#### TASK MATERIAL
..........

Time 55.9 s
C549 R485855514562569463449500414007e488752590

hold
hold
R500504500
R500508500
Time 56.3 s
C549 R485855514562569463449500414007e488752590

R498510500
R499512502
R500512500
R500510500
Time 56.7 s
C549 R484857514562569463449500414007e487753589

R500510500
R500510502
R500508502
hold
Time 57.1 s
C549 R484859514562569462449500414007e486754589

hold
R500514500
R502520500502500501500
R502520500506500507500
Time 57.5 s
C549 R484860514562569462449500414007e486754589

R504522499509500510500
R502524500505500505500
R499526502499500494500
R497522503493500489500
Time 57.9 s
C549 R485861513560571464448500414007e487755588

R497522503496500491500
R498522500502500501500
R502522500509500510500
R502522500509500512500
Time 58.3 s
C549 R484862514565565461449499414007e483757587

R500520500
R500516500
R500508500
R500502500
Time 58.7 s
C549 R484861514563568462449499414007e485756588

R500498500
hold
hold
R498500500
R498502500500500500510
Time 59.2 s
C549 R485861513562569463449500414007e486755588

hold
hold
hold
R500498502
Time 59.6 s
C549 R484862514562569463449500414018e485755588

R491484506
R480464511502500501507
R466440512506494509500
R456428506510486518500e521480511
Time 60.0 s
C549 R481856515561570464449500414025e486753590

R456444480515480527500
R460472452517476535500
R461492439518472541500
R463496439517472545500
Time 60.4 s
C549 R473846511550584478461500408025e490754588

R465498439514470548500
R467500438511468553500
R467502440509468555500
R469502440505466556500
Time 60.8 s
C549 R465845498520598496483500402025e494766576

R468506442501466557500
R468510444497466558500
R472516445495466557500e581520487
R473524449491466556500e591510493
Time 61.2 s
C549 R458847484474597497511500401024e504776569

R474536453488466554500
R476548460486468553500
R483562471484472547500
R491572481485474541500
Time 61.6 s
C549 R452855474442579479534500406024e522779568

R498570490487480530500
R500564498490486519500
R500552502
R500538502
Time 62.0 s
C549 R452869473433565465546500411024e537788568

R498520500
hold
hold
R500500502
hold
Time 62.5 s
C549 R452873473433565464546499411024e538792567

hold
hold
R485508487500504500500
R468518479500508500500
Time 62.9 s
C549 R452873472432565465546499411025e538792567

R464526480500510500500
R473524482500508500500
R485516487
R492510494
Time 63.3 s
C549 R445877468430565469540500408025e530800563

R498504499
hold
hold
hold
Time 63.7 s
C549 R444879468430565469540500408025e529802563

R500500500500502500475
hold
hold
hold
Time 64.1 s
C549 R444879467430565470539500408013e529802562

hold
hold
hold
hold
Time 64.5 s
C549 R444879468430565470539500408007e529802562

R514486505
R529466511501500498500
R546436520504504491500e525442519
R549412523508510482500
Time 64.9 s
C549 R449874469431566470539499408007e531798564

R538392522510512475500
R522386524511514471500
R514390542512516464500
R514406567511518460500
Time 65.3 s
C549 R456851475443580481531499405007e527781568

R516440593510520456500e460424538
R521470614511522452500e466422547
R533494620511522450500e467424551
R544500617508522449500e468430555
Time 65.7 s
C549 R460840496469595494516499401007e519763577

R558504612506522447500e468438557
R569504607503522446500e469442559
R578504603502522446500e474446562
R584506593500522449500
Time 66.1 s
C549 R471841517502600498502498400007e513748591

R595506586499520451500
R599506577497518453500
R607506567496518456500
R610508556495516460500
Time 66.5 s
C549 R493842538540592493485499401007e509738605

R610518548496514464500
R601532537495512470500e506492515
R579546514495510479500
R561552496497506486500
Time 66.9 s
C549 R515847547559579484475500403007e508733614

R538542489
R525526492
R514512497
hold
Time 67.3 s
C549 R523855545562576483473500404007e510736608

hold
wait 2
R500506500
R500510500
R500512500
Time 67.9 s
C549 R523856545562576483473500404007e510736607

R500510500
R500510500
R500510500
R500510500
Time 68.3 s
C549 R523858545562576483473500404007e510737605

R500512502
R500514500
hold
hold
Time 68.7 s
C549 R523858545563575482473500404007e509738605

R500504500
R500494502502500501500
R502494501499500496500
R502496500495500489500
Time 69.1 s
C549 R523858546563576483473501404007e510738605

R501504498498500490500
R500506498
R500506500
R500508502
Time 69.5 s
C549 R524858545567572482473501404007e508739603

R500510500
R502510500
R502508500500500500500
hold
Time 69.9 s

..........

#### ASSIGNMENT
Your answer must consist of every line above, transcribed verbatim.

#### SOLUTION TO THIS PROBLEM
Time 55.9 s
C549 R485855514562569463449500414007e488752590

hold
hold
R500504500
R500508500
Time 56.3 s
C549 R485855514562569463449500414007e488752590

R498510500
R499512502
R500512500
R500510500
Time 56.7 s
C549 R484857514562569463449500414007e487753589

R500510500
R500510502
R500508502
hold
Time 57.1 s
C549 R484859514562569462449500414007e486754589

hold
R500514500
R502520500502500501500
R502520500506500507500
Time 57.5 s
C549 R484860514562569462449500414007e486754589

R504522499509500510500
R502524500505500505500
R499526502499500494500
R497522503493500489500
Time 57.9 s
C549 R485861513560571464448500414007e487755588

R497522503496500491500
R498522500502500501500
R502522500509500510500
R502522500509500512500
Time 58.3 s
C549 R484862514565565461449499414007e483757587

R500520500
R500516500
R500508500
R500502500
Time 58.7 s
C549 R484861514563568462449499414007e485756588

R500498500
hold
hold
R498500500
R498502500500500500510
Time 59.2 s
C549 R485861513562569463449500414007e486755588

hold
hold
hold
R500498502
Time 59.6 s
C549 R484862514562569463449500414018e485755588

R491484506
R480464511502500501507
R466440512506494509500
R456428506510486518500e521480511
Time 60.0 s
C549 R481856515561570464449500414025e486753590

R456444480515480527500
R460472452517476535500
R461492439518472541500
R463496439517472545500
Time 60.4 s
C549 R473846511550584478461500408025e490754588

R465498439514470548500
R467500438511468553500
R467502440509468555500
R469502440505466556500
Time 60.8 s
C549 R465845498520598496483500402025e494766576

R468506442501466557500
R468510444497466558500
R472516445495466557500e581520487
R473524449491466556500e591510493
Time 61.2 s
C549 R458847484474597497511500401024e504776569

R474536453488466554500
R476548460486468553500
R483562471484472547500
R491572481485474541500
Time 61.6 s
C549 R452855474442579479534500406024e522779568

R498570490487480530500
R500564498490486519500
R500552502
R500538502
Time 62.0 s
C549 R452869473433565465546500411024e537788568

R498520500
hold
hold
R500500502
hold
Time 62.5 s
C549 R452873473433565464546499411024e538792567

hold
hold
R485508487500504500500
R468518479500508500500
Time 62.9 s
C549 R452873472432565465546499411025e538792567

R464526480500510500500
R473524482500508500500
R485516487
R492510494
Time 63.3 s
C549 R445877468430565469540500408025e530800563

R498504499
hold
hold
hold
Time 63.7 s
C549 R444879468430565469540500408025e529802563

R500500500500502500475
hold
hold
hold
Time 64.1 s
C549 R444879467430565470539500408013e529802562

hold
hold
hold
hold
Time 64.5 s
C549 R444879468430565470539500408007e529802562

R514486505
R529466511501500498500
R546436520504504491500e525442519
R549412523508510482500
Time 64.9 s
C549 R449874469431566470539499408007e531798564

R538392522510512475500
R522386524511514471500
R514390542512516464500
R514406567511518460500
Time 65.3 s
C549 R456851475443580481531499405007e527781568

R516440593510520456500e460424538
R521470614511522452500e466422547
R533494620511522450500e467424551
R544500617508522449500e468430555
Time 65.7 s
C549 R460840496469595494516499401007e519763577

R558504612506522447500e468438557
R569504607503522446500e469442559
R578504603502522446500e474446562
R584506593500522449500
Time 66.1 s
C549 R471841517502600498502498400007e513748591

R595506586499520451500
R599506577497518453500
R607506567496518456500
R610508556495516460500
Time 66.5 s
C549 R493842538540592493485499401007e509738605

R610518548496514464500
R601532537495512470500e506492515
R579546514495510479500
R561552496497506486500
Time 66.9 s
C549 R515847547559579484475500403007e508733614

R538542489
R525526492
R514512497
hold
Time 67.3 s
C549 R523855545562576483473500404007e510736608

hold
wait 2
R500506500
R500510500
R500512500
Time 67.9 s
C549 R523856545562576483473500404007e510736607

R500510500
R500510500
R500510500
R500510500
Time 68.3 s
C549 R523858545562576483473500404007e510737605

R500512502
R500514500
hold
hold
Time 68.7 s
C549 R523858545563575482473500404007e509738605

R500504500
R500494502502500501500
R502494501499500496500
R502496500495500489500
Time 69.1 s
C549 R523858546563576483473501404007e510738605

R501504498498500490500
R500506498
R500506500
R500508502
Time 69.5 s
C549 R524858545567572482473501404007e508739603

R500510500
R502510500
R502508500500500500500
hold
Time 69.9 s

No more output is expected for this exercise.